Wing box transonic-flutter suppression using piezoelectric self-sensing diagonal-link actuators

The main objective of this research is to study the capability of Piezoelectric (PE) self-sensing actuators to suppress the transonic wing-box flutter, which is a flow-structure interaction phenomenon. The unsteady general frequency modified Transonic Small Disturbance (TSD) equation is used to model the transonic flow about the wing. The wing-box structure and the piezoelectric actuators are modeled using the equivalent plate method, which is based on the first-order shear deformation plate theory (FSDPT). The piezoelectric actuators are used as diagonal-links.
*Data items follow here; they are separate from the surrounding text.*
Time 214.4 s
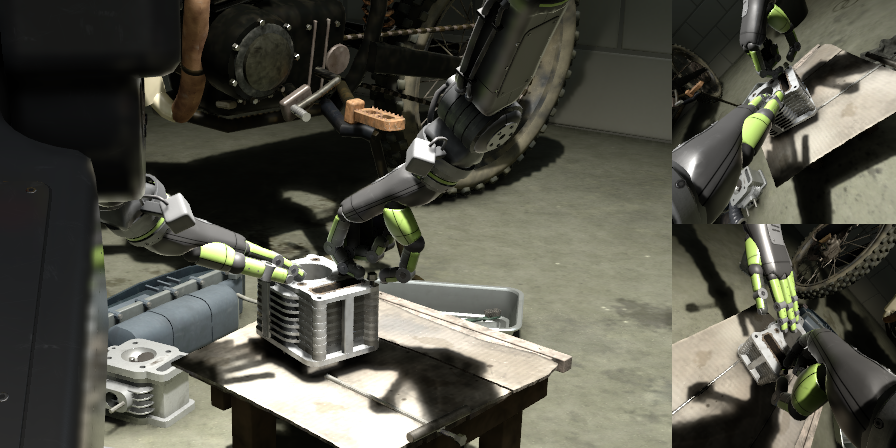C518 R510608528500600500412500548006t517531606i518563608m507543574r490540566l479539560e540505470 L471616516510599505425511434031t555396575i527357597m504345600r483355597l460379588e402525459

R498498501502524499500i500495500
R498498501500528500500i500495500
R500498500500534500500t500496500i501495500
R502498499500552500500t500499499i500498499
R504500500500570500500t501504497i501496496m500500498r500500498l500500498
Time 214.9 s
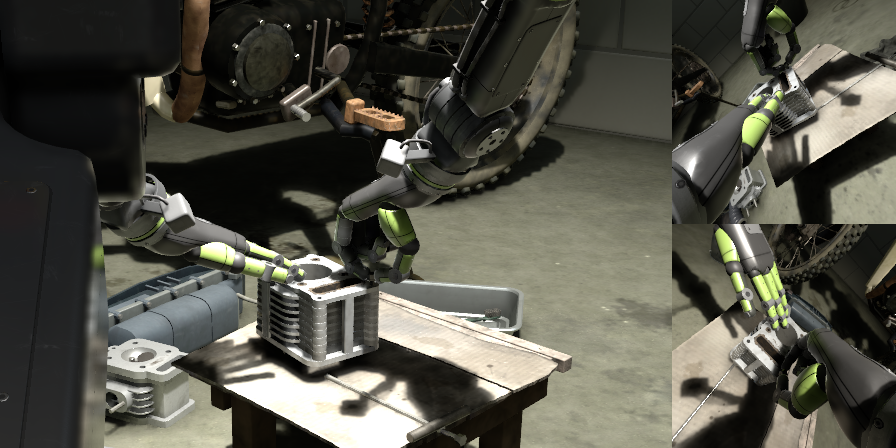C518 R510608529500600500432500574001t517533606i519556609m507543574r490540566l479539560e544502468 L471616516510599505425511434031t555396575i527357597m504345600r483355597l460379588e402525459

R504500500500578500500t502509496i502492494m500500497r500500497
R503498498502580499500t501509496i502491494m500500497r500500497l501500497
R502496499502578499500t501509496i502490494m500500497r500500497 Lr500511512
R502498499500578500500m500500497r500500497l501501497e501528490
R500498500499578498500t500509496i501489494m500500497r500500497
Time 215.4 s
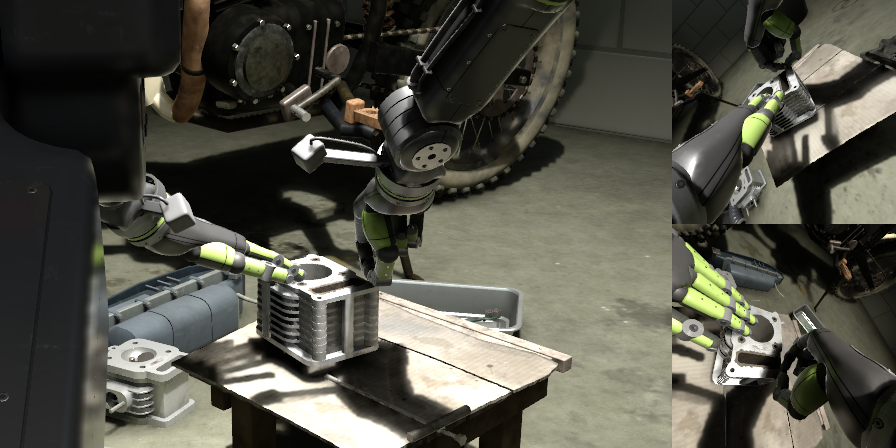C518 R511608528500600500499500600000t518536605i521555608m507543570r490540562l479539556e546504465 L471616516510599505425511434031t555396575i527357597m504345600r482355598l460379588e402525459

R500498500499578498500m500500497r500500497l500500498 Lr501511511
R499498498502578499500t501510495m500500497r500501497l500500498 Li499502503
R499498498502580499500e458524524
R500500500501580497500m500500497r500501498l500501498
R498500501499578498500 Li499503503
The optimal electromechanical-coupling conditions between the piezoelectric actuators and the wing are collected from previous work. Three main different control strategies; Linear Quadratic Gaussian (LQG) which combines the Linear Quadratic Regulator (LQR) with the Kalman Filter Estimator (KFE), Optimal Static Output Feedback (SOF), and Classic Feedback Controller (CFC); are studied and compared. The optimum actuators and sensors locations are determined using the Norm of Feedback Control Gains (NFCG) and Norm of Kalman Filter Estimator Gains (NKFEG), respectively. A genetic algorithm (GA) optimization technique is used to calculate the controller and estimator parameters to achieve a target response.